History & Provenance

This piece belongs to Verostko’s Struggle Series, produced during a period of intense experimentation with algorithmic drawing. In 1995, he co-founded the term 'Algorist' with peers like Jean-Pierre Hébert to describe artists using self-written code as a core creative tool. The work is among the earliest examples of algorithmic art grounded in analog materiality rather than screen-based output.

Context

Emerging in the mid-1990s, Verostko’s practice responded to the rise of digital tools in art, yet resisted their tendency toward pixel-based abstraction. By returning to the physicality of brush and ink, he connected algorithmic processes to East Asian calligraphic traditions.
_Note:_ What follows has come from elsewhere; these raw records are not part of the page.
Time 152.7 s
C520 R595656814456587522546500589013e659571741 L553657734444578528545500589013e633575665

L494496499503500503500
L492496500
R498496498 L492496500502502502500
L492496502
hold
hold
His work stood apart from contemporaneous digital art by prioritizing material trace over visual simulation.

Legacy

Verostko’s integration of the Chinese brush into a plotter expanded the vocabulary of algorithmic art, demonstrating that computational processes could yield tactile, human-scaled results. His Algorist movement influenced later generations of artists exploring code as a medium for embodied expression, bridging computational logic with the physicality of traditional media.

Artist & collection

Artist

Roman Verostko

Roman Verostko spent years hand-coding his drawings, like a programmer who never left the art studio.